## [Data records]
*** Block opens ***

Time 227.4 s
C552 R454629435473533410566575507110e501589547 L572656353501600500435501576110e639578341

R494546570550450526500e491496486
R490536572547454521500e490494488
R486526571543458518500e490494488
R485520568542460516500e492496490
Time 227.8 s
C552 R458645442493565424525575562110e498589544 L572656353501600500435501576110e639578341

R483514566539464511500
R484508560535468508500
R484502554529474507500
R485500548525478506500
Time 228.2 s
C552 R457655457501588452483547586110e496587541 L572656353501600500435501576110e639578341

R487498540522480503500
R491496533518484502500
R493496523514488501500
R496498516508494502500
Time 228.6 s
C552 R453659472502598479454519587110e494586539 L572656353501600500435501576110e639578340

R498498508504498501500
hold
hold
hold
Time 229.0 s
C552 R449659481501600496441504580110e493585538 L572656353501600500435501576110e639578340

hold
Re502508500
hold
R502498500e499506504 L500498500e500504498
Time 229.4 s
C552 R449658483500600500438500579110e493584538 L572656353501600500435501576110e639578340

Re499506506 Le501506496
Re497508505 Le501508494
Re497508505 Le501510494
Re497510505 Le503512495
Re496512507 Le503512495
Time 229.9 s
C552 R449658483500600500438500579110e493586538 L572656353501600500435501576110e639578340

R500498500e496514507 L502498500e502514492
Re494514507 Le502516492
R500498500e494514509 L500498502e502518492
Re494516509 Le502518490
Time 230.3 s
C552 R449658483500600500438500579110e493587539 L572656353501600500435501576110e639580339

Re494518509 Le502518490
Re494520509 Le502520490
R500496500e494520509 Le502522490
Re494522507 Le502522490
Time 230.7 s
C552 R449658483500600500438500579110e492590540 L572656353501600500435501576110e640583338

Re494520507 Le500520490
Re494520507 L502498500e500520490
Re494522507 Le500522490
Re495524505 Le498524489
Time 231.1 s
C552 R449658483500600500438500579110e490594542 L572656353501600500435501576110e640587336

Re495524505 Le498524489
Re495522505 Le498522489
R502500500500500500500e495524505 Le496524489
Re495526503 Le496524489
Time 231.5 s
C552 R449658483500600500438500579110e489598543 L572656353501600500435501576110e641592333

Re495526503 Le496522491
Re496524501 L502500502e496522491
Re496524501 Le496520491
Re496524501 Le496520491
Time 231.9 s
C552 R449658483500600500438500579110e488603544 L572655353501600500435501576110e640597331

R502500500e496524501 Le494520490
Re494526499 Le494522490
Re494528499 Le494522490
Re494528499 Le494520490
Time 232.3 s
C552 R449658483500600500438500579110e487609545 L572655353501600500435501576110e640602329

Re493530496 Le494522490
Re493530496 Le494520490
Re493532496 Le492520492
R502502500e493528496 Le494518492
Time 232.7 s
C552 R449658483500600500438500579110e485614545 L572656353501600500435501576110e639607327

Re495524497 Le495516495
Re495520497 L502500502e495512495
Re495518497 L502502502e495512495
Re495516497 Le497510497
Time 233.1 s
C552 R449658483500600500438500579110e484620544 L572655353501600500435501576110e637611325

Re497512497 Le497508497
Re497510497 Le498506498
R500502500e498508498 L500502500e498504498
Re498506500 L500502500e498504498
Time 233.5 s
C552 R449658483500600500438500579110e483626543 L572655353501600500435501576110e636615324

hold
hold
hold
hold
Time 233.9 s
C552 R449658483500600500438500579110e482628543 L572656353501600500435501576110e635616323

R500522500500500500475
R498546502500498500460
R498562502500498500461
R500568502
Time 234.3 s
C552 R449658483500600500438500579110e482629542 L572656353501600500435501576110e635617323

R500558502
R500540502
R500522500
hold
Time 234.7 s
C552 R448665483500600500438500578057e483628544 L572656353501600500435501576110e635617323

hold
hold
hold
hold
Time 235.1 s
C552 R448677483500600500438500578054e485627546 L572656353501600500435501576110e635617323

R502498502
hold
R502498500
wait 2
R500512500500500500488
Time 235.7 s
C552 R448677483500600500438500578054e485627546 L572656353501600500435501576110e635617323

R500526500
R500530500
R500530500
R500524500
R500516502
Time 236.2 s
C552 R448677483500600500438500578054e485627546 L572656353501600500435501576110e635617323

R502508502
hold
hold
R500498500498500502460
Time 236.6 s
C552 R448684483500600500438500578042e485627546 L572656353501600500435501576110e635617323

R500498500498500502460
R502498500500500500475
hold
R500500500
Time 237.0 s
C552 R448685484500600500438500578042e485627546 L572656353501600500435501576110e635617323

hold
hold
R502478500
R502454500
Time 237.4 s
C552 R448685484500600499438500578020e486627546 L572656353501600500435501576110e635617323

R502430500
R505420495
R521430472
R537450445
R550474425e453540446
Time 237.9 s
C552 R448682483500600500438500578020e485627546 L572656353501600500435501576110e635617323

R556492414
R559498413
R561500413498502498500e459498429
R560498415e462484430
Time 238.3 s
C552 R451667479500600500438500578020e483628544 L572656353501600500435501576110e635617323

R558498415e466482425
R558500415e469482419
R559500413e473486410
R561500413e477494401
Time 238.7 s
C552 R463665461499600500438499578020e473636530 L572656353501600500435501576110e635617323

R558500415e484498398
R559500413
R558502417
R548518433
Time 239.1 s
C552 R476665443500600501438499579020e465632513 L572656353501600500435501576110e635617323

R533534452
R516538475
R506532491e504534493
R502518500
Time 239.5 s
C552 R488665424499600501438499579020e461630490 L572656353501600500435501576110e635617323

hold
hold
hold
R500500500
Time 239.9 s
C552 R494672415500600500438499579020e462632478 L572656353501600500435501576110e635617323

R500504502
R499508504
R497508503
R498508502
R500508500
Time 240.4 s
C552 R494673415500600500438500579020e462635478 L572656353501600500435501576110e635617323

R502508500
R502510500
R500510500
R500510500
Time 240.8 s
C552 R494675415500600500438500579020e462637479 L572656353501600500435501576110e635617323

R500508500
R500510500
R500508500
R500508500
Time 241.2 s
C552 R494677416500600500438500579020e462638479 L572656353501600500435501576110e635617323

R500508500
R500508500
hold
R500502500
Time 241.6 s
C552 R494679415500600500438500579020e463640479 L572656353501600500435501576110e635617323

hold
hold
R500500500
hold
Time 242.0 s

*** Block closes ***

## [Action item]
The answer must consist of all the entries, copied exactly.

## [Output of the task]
Time 227.4 s
C552 R454629435473533410566575507110e501589547 L572656353501600500435501576110e639578341

R494546570550450526500e491496486
R490536572547454521500e490494488
R486526571543458518500e490494488
R485520568542460516500e492496490
Time 227.8 s
C552 R458645442493565424525575562110e498589544 L572656353501600500435501576110e639578341

R483514566539464511500
R484508560535468508500
R484502554529474507500
R485500548525478506500
Time 228.2 s
C552 R457655457501588452483547586110e496587541 L572656353501600500435501576110e639578341

R487498540522480503500
R491496533518484502500
R493496523514488501500
R496498516508494502500
Time 228.6 s
C552 R453659472502598479454519587110e494586539 L572656353501600500435501576110e639578340

R498498508504498501500
hold
hold
hold
Time 229.0 s
C552 R449659481501600496441504580110e493585538 L572656353501600500435501576110e639578340

hold
Re502508500
hold
R502498500e499506504 L500498500e500504498
Time 229.4 s
C552 R449658483500600500438500579110e493584538 L572656353501600500435501576110e639578340

Re499506506 Le501506496
Re497508505 Le501508494
Re497508505 Le501510494
Re497510505 Le503512495
Re496512507 Le503512495
Time 229.9 s
C552 R449658483500600500438500579110e493586538 L572656353501600500435501576110e639578340

R500498500e496514507 L502498500e502514492
Re494514507 Le502516492
R500498500e494514509 L500498502e502518492
Re494516509 Le502518490
Time 230.3 s
C552 R449658483500600500438500579110e493587539 L572656353501600500435501576110e639580339

Re494518509 Le502518490
Re494520509 Le502520490
R500496500e494520509 Le502522490
Re494522507 Le502522490
Time 230.7 s
C552 R449658483500600500438500579110e492590540 L572656353501600500435501576110e640583338

Re494520507 Le500520490
Re494520507 L502498500e500520490
Re494522507 Le500522490
Re495524505 Le498524489
Time 231.1 s
C552 R449658483500600500438500579110e490594542 L572656353501600500435501576110e640587336

Re495524505 Le498524489
Re495522505 Le498522489
R502500500500500500500e495524505 Le496524489
Re495526503 Le496524489
Time 231.5 s
C552 R449658483500600500438500579110e489598543 L572656353501600500435501576110e641592333

Re495526503 Le496522491
Re496524501 L502500502e496522491
Re496524501 Le496520491
Re496524501 Le496520491
Time 231.9 s
C552 R449658483500600500438500579110e488603544 L572655353501600500435501576110e640597331

R502500500e496524501 Le494520490
Re494526499 Le494522490
Re494528499 Le494522490
Re494528499 Le494520490
Time 232.3 s
C552 R449658483500600500438500579110e487609545 L572655353501600500435501576110e640602329

Re493530496 Le494522490
Re493530496 Le494520490
Re493532496 Le492520492
R502502500e493528496 Le494518492
Time 232.7 s
C552 R449658483500600500438500579110e485614545 L572656353501600500435501576110e639607327

Re495524497 Le495516495
Re495520497 L502500502e495512495
Re495518497 L502502502e495512495
Re495516497 Le497510497
Time 233.1 s
C552 R449658483500600500438500579110e484620544 L572655353501600500435501576110e637611325

Re497512497 Le497508497
Re497510497 Le498506498
R500502500e498508498 L500502500e498504498
Re498506500 L500502500e498504498
Time 233.5 s
C552 R449658483500600500438500579110e483626543 L572655353501600500435501576110e636615324

hold
hold
hold
hold
Time 233.9 s
C552 R449658483500600500438500579110e482628543 L572656353501600500435501576110e635616323

R500522500500500500475
R498546502500498500460
R498562502500498500461
R500568502
Time 234.3 s
C552 R449658483500600500438500579110e482629542 L572656353501600500435501576110e635617323

R500558502
R500540502
R500522500
hold
Time 234.7 s
C552 R448665483500600500438500578057e483628544 L572656353501600500435501576110e635617323

hold
hold
hold
hold
Time 235.1 s
C552 R448677483500600500438500578054e485627546 L572656353501600500435501576110e635617323

R502498502
hold
R502498500
wait 2
R500512500500500500488
Time 235.7 s
C552 R448677483500600500438500578054e485627546 L572656353501600500435501576110e635617323

R500526500
R500530500
R500530500
R500524500
R500516502
Time 236.2 s
C552 R448677483500600500438500578054e485627546 L572656353501600500435501576110e635617323

R502508502
hold
hold
R500498500498500502460
Time 236.6 s
C552 R448684483500600500438500578042e485627546 L572656353501600500435501576110e635617323

R500498500498500502460
R502498500500500500475
hold
R500500500
Time 237.0 s
C552 R448685484500600500438500578042e485627546 L572656353501600500435501576110e635617323

hold
hold
R502478500
R502454500
Time 237.4 s
C552 R448685484500600499438500578020e486627546 L572656353501600500435501576110e635617323

R502430500
R505420495
R521430472
R537450445
R550474425e453540446
Time 237.9 s
C552 R448682483500600500438500578020e485627546 L572656353501600500435501576110e635617323

R556492414
R559498413
R561500413498502498500e459498429
R560498415e462484430
Time 238.3 s
C552 R451667479500600500438500578020e483628544 L572656353501600500435501576110e635617323

R558498415e466482425
R558500415e469482419
R559500413e473486410
R561500413e477494401
Time 238.7 s
C552 R463665461499600500438499578020e473636530 L572656353501600500435501576110e635617323

R558500415e484498398
R559500413
R558502417
R548518433
Time 239.1 s
C552 R476665443500600501438499579020e465632513 L572656353501600500435501576110e635617323

R533534452
R516538475
R506532491e504534493
R502518500
Time 239.5 s
C552 R488665424499600501438499579020e461630490 L572656353501600500435501576110e635617323

hold
hold
hold
R500500500
Time 239.9 s
C552 R494672415500600500438499579020e462632478 L572656353501600500435501576110e635617323

R500504502
R499508504
R497508503
R498508502
R500508500
Time 240.4 s
C552 R494673415500600500438500579020e462635478 L572656353501600500435501576110e635617323

R502508500
R502510500
R500510500
R500510500
Time 240.8 s
C552 R494675415500600500438500579020e462637479 L572656353501600500435501576110e635617323

R500508500
R500510500
R500508500
R500508500
Time 241.2 s
C552 R494677416500600500438500579020e462638479 L572656353501600500435501576110e635617323

R500508500
R500508500
hold
R500502500
Time 241.6 s
C552 R494679415500600500438500579020e463640479 L572656353501600500435501576110e635617323

hold
hold
R500500500
hold
Time 242.0 s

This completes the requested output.